У выхода из тюрьмы дают расписаться на разных бумагах о том, что всё мне отдали. Я протестую: не отдали номер «Былого» и дореволюционную «Русскую мысль» (лефортовские подарки Ильи Габая и В. Михайловича), авторучек, кое-чего из одежды.

Бегают, ищут. Конвой негодует — нужно уже ехать на вокзал.

Наконец:

— Леонид Иванович! Мы вам все вышлем. У нас никогда ничего не пропадает.

Я слабо протестую — впереди психушка, нужно беречь нервы. Ведь ничего не отдадут, разве что белье, утерянное библиотекарем (он же банщик, он же каптенармус, то есть завхоз). Не отдали-таки и белья…

Сквозь щели в боксе «воронка» пытаюсь что-то увидеть. Опять нога мешает сидеть.

Лукьяновская тюрьма… Стоянка — подбирают уголовников…

Чоколовка, станция… Собаки, вохра… Считают поштучно: «Один, два, три…» и так до тридцати. Я, как всегда, между женщинами и мужчинами. Стоим… час, два, три, четыре. Бабоньки, а вслед за ними и мужики, просятся в туалет. «Не положено на станциях…»

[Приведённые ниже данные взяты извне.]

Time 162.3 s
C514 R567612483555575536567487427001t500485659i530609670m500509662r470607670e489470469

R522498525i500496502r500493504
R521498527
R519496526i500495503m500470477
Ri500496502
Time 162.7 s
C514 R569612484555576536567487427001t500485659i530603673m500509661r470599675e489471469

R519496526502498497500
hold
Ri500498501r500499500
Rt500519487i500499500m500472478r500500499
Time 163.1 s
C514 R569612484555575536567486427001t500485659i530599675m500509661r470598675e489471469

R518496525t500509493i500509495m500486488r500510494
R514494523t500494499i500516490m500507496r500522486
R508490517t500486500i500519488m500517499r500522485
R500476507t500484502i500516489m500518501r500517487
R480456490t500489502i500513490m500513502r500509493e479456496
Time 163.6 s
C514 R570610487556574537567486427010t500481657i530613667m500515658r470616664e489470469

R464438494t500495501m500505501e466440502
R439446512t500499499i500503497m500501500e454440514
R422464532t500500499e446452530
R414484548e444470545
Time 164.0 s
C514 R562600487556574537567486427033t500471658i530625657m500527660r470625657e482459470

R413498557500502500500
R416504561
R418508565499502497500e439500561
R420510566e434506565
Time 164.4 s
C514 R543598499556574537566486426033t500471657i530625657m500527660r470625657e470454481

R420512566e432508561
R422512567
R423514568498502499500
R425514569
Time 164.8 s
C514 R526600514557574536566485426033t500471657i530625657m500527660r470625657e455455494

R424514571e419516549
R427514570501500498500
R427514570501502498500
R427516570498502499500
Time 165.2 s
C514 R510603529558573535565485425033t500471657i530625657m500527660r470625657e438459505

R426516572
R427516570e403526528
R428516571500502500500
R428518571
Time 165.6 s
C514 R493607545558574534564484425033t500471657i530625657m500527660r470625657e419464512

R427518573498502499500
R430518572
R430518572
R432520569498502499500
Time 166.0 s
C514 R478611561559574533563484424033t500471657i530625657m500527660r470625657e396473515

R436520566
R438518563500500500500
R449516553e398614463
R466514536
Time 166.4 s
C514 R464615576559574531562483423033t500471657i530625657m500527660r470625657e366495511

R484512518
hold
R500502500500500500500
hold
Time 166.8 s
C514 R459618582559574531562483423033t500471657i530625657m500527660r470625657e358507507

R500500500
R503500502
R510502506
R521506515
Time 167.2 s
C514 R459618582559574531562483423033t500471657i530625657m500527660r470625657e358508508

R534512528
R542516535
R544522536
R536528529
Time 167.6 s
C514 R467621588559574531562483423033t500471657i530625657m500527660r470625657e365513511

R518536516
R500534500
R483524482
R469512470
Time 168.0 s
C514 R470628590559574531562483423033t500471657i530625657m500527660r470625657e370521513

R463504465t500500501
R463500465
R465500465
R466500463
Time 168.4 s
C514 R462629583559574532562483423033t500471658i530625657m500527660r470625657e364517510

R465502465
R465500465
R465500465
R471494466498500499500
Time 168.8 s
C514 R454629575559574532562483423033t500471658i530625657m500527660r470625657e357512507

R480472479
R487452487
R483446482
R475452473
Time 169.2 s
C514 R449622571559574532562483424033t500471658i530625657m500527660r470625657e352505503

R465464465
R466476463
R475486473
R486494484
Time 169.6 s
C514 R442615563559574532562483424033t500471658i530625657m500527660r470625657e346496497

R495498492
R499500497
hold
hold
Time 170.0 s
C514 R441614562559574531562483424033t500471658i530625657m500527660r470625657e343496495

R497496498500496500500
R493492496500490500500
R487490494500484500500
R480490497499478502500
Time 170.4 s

Вечером двинули… Ночь прошла спокойно. Рано утром девушка-малолетка просит поесть чего-нибудь несоленого. Я передаю ей апельсины и колбасу. Завязывается «роман».

— Так вы политик?

— Да.

— Правильно. На х… их всех, в п…

— Да, пора бы…

Слева от меня кто-то откликнулся:

— Ты по украинским делам?

— По всяким…

— Вот тут один есть… Только тихо…

— Ты с Дзюбой знаком?

— Да.

— Я когда-то во Львове ваши листовки разбрасывал.

— Политический?

— Ты его не очень расспрашивай!

— Нет, вор. Дохлое дело — политическое.

— А какие листовки?

— Ты там шлюхам (взрыв негодования в женском купе) жрать давал. Мне не дашь?

— А ты за что?

— Тоже вор. И мокруха одна — лагерная.

Разговорились. Армянин с Бессарабки (район Киева).

Воровал, спекулировал. Олег (для баб — Алик).

Мой «политический» вор замолк. Зато Алик разгаворился с бабами. Одна из них жила в том же районе, имеет с ним некоторых общих знакомых (алкаши, воры, проститутки). Обмениваются с Аликом общими историями. Алик, узнав ее солидный возраст, остывает. Начинает роман с «моей» малолеткой.